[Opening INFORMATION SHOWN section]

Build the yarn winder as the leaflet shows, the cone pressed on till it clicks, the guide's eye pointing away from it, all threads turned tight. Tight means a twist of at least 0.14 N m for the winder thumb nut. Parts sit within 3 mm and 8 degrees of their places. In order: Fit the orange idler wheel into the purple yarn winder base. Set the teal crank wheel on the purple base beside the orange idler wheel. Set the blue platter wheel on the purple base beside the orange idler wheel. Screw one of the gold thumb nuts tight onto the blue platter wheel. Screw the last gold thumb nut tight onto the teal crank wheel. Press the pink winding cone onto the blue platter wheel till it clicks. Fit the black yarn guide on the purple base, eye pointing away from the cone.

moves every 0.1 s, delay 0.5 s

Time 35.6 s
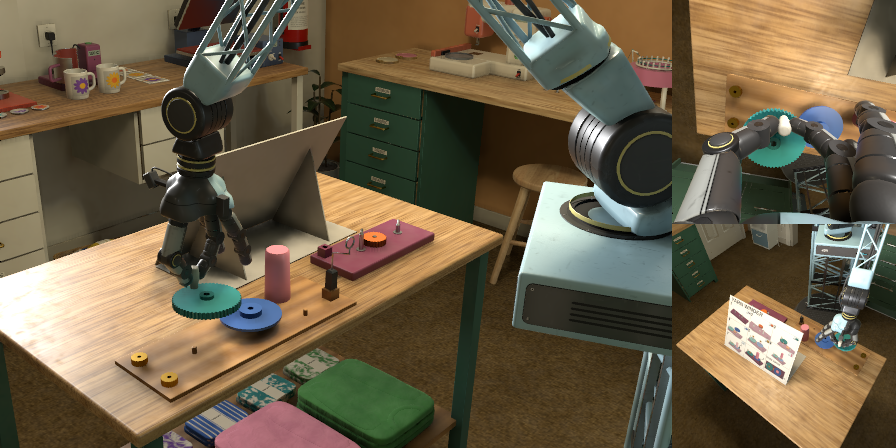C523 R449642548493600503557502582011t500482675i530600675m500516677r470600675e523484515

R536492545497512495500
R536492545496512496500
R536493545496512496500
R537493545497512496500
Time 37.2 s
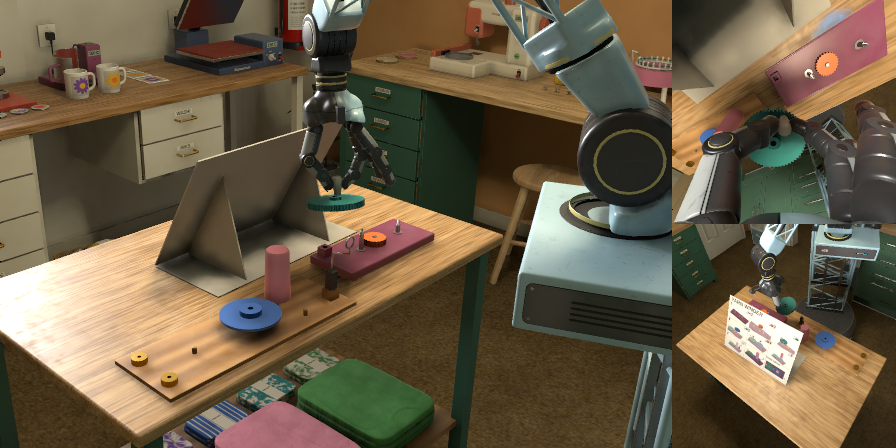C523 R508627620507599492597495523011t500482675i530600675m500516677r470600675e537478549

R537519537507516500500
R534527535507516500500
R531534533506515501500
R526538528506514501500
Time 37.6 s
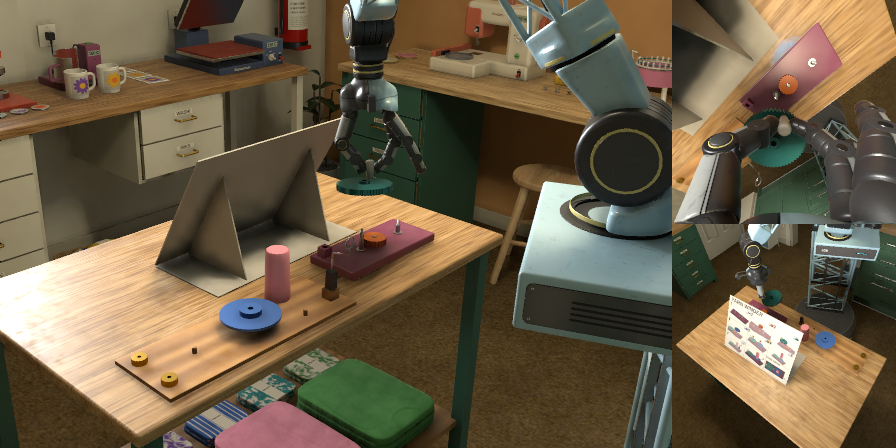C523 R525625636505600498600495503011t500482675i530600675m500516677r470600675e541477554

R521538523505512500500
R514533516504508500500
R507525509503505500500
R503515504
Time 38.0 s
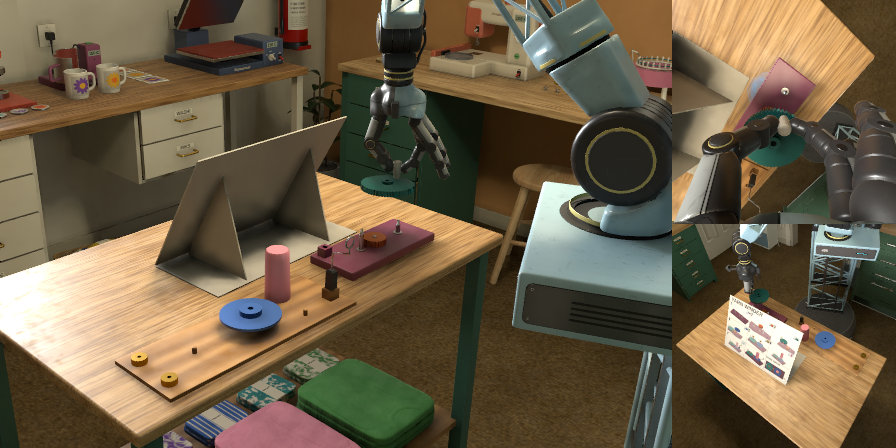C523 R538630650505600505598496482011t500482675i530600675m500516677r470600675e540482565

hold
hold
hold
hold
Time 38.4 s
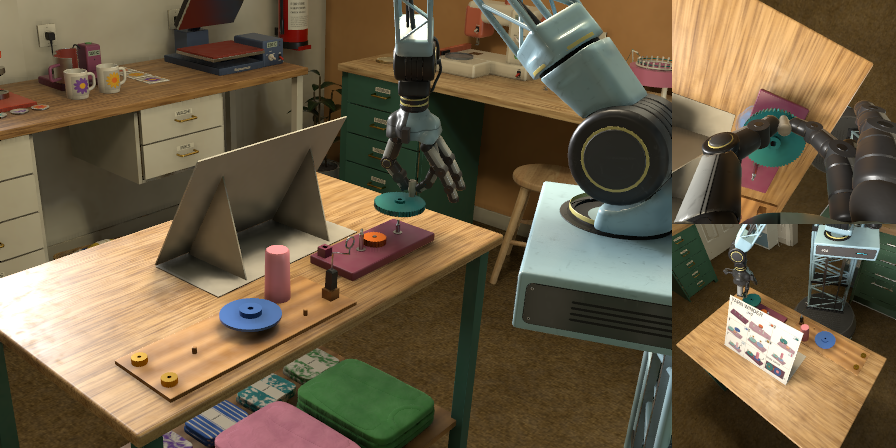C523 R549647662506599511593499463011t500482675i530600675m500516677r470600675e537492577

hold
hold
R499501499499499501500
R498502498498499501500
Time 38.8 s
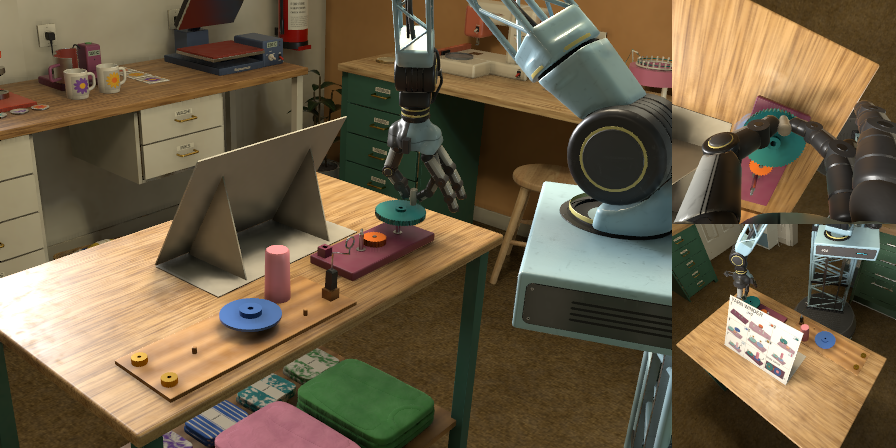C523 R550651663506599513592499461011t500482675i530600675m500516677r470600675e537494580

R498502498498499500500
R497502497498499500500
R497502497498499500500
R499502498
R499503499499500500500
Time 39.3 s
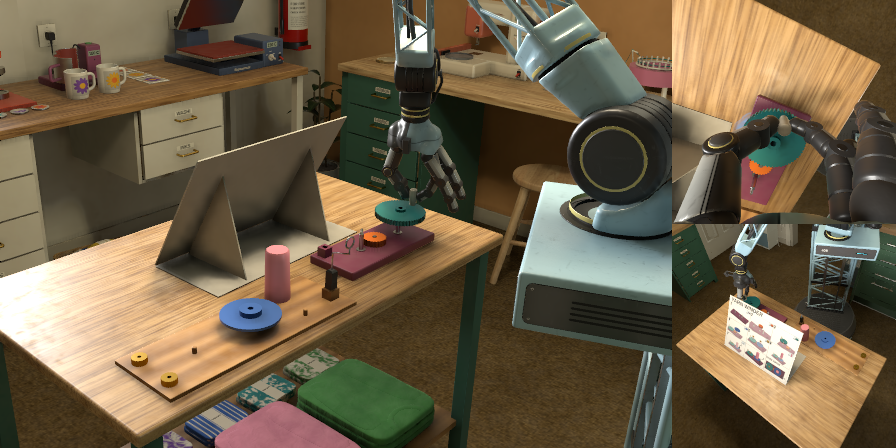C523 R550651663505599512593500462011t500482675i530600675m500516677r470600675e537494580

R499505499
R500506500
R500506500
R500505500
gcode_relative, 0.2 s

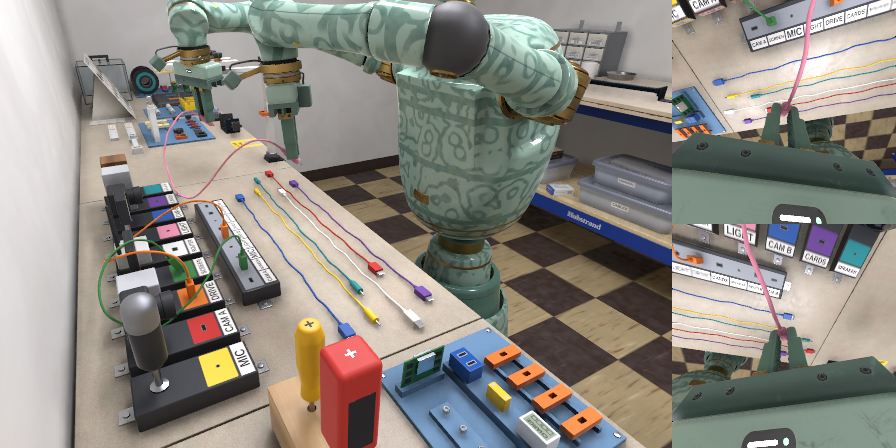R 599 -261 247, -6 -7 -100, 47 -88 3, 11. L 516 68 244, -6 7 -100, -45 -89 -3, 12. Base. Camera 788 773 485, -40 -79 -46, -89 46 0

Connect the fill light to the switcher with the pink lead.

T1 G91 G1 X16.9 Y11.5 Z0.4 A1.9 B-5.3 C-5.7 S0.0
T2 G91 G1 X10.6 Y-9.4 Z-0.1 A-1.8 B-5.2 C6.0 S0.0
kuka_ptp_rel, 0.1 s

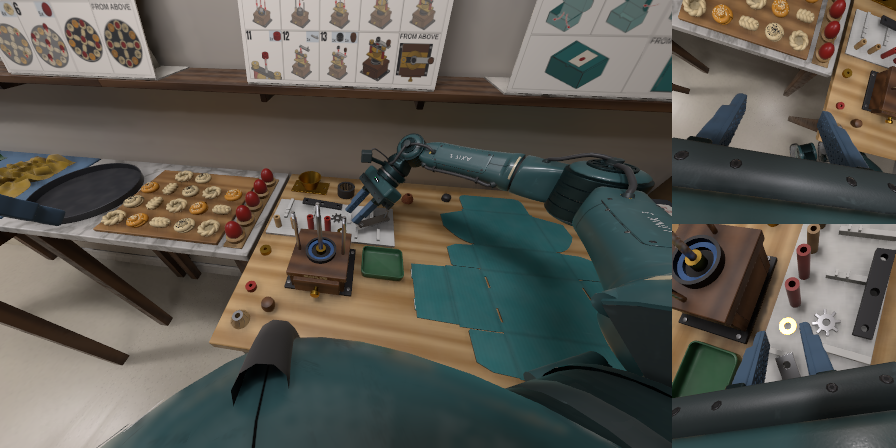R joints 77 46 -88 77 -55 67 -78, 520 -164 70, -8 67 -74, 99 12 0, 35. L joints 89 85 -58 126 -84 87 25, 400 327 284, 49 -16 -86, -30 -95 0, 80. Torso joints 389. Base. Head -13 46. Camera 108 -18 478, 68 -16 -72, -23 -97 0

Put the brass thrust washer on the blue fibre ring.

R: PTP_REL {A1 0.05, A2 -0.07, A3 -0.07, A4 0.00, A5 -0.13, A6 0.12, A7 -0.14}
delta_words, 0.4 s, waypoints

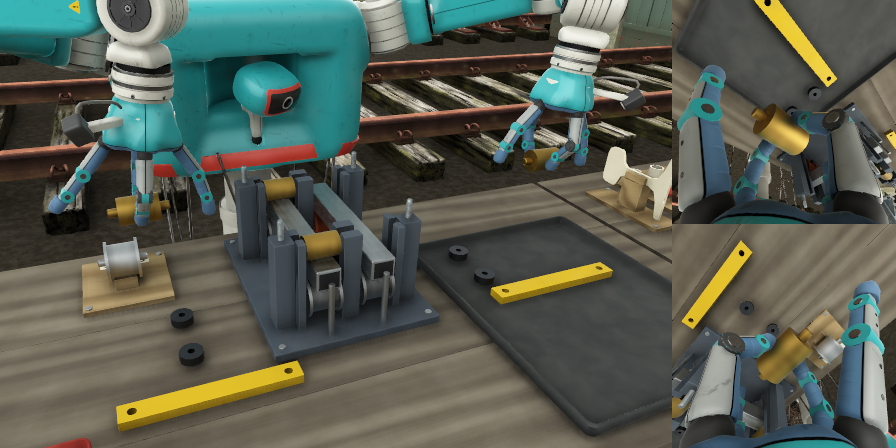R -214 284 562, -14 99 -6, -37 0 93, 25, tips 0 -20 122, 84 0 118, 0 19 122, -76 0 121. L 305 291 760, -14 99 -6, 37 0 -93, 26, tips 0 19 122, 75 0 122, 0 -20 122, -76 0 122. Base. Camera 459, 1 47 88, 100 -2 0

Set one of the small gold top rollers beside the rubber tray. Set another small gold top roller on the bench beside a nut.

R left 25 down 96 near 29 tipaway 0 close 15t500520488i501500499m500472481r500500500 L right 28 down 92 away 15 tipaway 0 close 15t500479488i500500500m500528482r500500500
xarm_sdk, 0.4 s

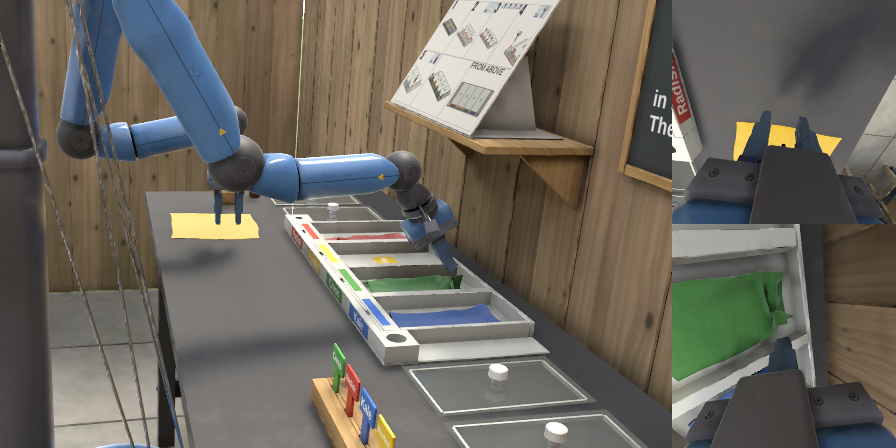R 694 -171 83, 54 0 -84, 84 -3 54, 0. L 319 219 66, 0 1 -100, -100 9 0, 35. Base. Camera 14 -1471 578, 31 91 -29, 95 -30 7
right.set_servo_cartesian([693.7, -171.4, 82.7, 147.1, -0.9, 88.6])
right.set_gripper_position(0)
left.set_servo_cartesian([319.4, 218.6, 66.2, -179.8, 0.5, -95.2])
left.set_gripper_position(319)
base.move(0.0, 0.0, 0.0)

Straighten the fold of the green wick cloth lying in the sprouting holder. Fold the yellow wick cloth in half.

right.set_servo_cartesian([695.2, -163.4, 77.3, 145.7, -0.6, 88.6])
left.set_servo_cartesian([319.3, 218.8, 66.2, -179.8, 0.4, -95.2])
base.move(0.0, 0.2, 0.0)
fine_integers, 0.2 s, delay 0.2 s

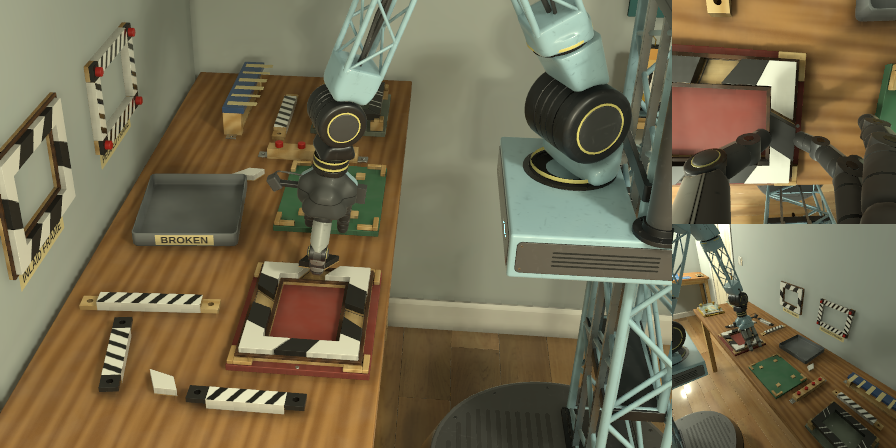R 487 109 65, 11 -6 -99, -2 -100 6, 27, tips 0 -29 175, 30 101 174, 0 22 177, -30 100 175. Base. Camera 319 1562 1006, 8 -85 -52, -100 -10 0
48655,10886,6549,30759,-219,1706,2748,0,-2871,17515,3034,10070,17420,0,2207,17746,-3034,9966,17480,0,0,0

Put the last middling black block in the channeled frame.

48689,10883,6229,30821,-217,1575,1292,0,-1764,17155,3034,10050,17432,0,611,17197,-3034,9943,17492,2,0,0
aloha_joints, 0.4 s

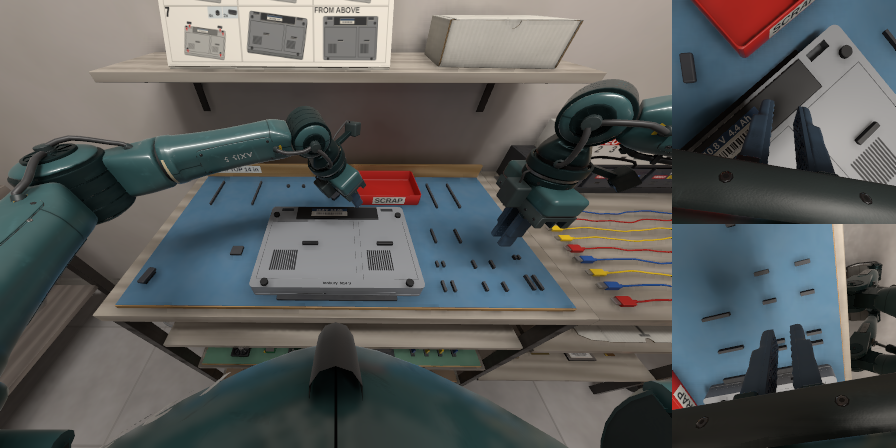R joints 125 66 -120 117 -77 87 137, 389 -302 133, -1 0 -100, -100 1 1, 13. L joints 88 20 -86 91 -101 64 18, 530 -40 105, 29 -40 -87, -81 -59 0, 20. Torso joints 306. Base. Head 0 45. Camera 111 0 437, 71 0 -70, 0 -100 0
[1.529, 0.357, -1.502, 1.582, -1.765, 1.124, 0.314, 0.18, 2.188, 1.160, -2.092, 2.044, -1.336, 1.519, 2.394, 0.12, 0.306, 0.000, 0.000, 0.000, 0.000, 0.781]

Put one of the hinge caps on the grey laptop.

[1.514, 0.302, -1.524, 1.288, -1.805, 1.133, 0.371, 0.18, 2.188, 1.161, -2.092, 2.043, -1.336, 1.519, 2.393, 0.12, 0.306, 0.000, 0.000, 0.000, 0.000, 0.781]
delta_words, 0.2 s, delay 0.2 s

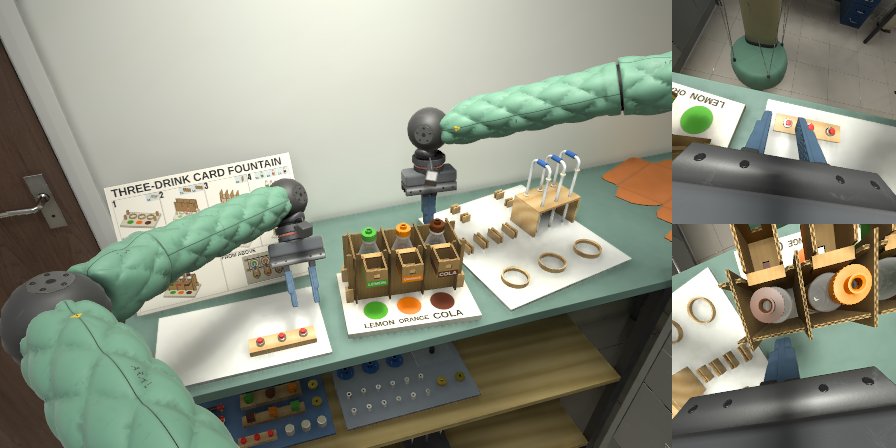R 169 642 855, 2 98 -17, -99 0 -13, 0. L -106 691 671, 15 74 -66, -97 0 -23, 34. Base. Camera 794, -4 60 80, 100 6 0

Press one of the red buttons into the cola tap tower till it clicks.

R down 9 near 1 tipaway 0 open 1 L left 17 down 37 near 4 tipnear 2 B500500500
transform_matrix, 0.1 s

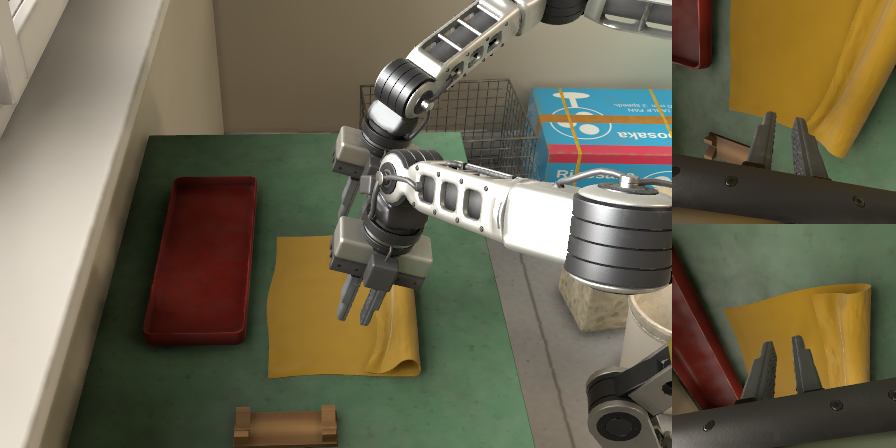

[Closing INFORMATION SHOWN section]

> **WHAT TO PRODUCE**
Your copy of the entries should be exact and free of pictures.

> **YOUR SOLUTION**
Build the yarn winder as the leaflet shows, the cone pressed on till it clicks, the guide's eye pointing away from it, all threads turned tight. Tight means a twist of at least 0.14 N m for the winder thumb nut. Parts sit within 3 mm and 8 degrees of their places. In order: Fit the orange idler wheel into the purple yarn winder base. Set the teal crank wheel on the purple base beside the orange idler wheel. Set the blue platter wheel on the purple base beside the orange idler wheel. Screw one of the gold thumb nuts tight onto the blue platter wheel. Screw the last gold thumb nut tight onto the teal crank wheel. Press the pink winding cone onto the blue platter wheel till it clicks. Fit the black yarn guide on the purple base, eye pointing away from the cone.

moves every 0.1 s, delay 0.5 s

Time 35.6 s
C523 R449642548493600503557502582011t500482675i530600675m500516677r470600675e523484515

R536492545497512495500
R536492545496512496500
R536493545496512496500
R537493545497512496500
Time 37.2 s
C523 R508627620507599492597495523011t500482675i530600675m500516677r470600675e537478549

R537519537507516500500
R534527535507516500500
R531534533506515501500
R526538528506514501500
Time 37.6 s
C523 R525625636505600498600495503011t500482675i530600675m500516677r470600675e541477554

R521538523505512500500
R514533516504508500500
R507525509503505500500
R503515504
Time 38.0 s
C523 R538630650505600505598496482011t500482675i530600675m500516677r470600675e540482565

hold
hold
hold
hold
Time 38.4 s
C523 R549647662506599511593499463011t500482675i530600675m500516677r470600675e537492577

hold
hold
R499501499499499501500
R498502498498499501500
Time 38.8 s
C523 R550651663506599513592499461011t500482675i530600675m500516677r470600675e537494580

R498502498498499500500
R497502497498499500500
R497502497498499500500
R499502498
R499503499499500500500
Time 39.3 s
C523 R550651663505599512593500462011t500482675i530600675m500516677r470600675e537494580

R499505499
R500506500
R500506500
R500505500
gcode_relative, 0.2 s

R 599 -261 247, -6 -7 -100, 47 -88 3, 11. L 516 68 244, -6 7 -100, -45 -89 -3, 12. Base. Camera 788 773 485, -40 -79 -46, -89 46 0

Connect the fill light to the switcher with the pink lead.

T1 G91 G1 X16.9 Y11.5 Z0.4 A1.9 B-5.3 C-5.7 S0.0
T2 G91 G1 X10.6 Y-9.4 Z-0.1 A-1.8 B-5.2 C6.0 S0.0
kuka_ptp_rel, 0.1 s

R joints 77 46 -88 77 -55 67 -78, 520 -164 70, -8 67 -74, 99 12 0, 35. L joints 89 85 -58 126 -84 87 25, 400 327 284, 49 -16 -86, -30 -95 0, 80. Torso joints 389. Base. Head -13 46. Camera 108 -18 478, 68 -16 -72, -23 -97 0

Put the brass thrust washer on the blue fibre ring.

R: PTP_REL {A1 0.05, A2 -0.07, A3 -0.07, A4 0.00, A5 -0.13, A6 0.12, A7 -0.14}
delta_words, 0.4 s, waypoints

R -214 284 562, -14 99 -6, -37 0 93, 25, tips 0 -20 122, 84 0 118, 0 19 122, -76 0 121. L 305 291 760, -14 99 -6, 37 0 -93, 26, tips 0 19 122, 75 0 122, 0 -20 122, -76 0 122. Base. Camera 459, 1 47 88, 100 -2 0

Set one of the small gold top rollers beside the rubber tray. Set another small gold top roller on the bench beside a nut.

R left 25 down 96 near 29 tipaway 0 close 15t500520488i501500499m500472481r500500500 L right 28 down 92 away 15 tipaway 0 close 15t500479488i500500500m500528482r500500500
xarm_sdk, 0.4 s

R 694 -171 83, 54 0 -84, 84 -3 54, 0. L 319 219 66, 0 1 -100, -100 9 0, 35. Base. Camera 14 -1471 578, 31 91 -29, 95 -30 7
right.set_servo_cartesian([693.7, -171.4, 82.7, 147.1, -0.9, 88.6])
right.set_gripper_position(0)
left.set_servo_cartesian([319.4, 218.6, 66.2, -179.8, 0.5, -95.2])
left.set_gripper_position(319)
base.move(0.0, 0.0, 0.0)

Straighten the fold of the green wick cloth lying in the sprouting holder. Fold the yellow wick cloth in half.

right.set_servo_cartesian([695.2, -163.4, 77.3, 145.7, -0.6, 88.6])
left.set_servo_cartesian([319.3, 218.8, 66.2, -179.8, 0.4, -95.2])
base.move(0.0, 0.2, 0.0)
fine_integers, 0.2 s, delay 0.2 s

R 487 109 65, 11 -6 -99, -2 -100 6, 27, tips 0 -29 175, 30 101 174, 0 22 177, -30 100 175. Base. Camera 319 1562 1006, 8 -85 -52, -100 -10 0
48655,10886,6549,30759,-219,1706,2748,0,-2871,17515,3034,10070,17420,0,2207,17746,-3034,9966,17480,0,0,0

Put the last middling black block in the channeled frame.

48689,10883,6229,30821,-217,1575,1292,0,-1764,17155,3034,10050,17432,0,611,17197,-3034,9943,17492,2,0,0
aloha_joints, 0.4 s

R joints 125 66 -120 117 -77 87 137, 389 -302 133, -1 0 -100, -100 1 1, 13. L joints 88 20 -86 91 -101 64 18, 530 -40 105, 29 -40 -87, -81 -59 0, 20. Torso joints 306. Base. Head 0 45. Camera 111 0 437, 71 0 -70, 0 -100 0
[1.529, 0.357, -1.502, 1.582, -1.765, 1.124, 0.314, 0.18, 2.188, 1.160, -2.092, 2.044, -1.336, 1.519, 2.394, 0.12, 0.306, 0.000, 0.000, 0.000, 0.000, 0.781]

Put one of the hinge caps on the grey laptop.

[1.514, 0.302, -1.524, 1.288, -1.805, 1.133, 0.371, 0.18, 2.188, 1.161, -2.092, 2.043, -1.336, 1.519, 2.393, 0.12, 0.306, 0.000, 0.000, 0.000, 0.000, 0.781]
delta_words, 0.2 s, delay 0.2 s

R 169 642 855, 2 98 -17, -99 0 -13, 0. L -106 691 671, 15 74 -66, -97 0 -23, 34. Base. Camera 794, -4 60 80, 100 6 0

Press one of the red buttons into the cola tap tower till it clicks.

R down 9 near 1 tipaway 0 open 1 L left 17 down 37 near 4 tipnear 2 B500500500
transform_matrix, 0.1 s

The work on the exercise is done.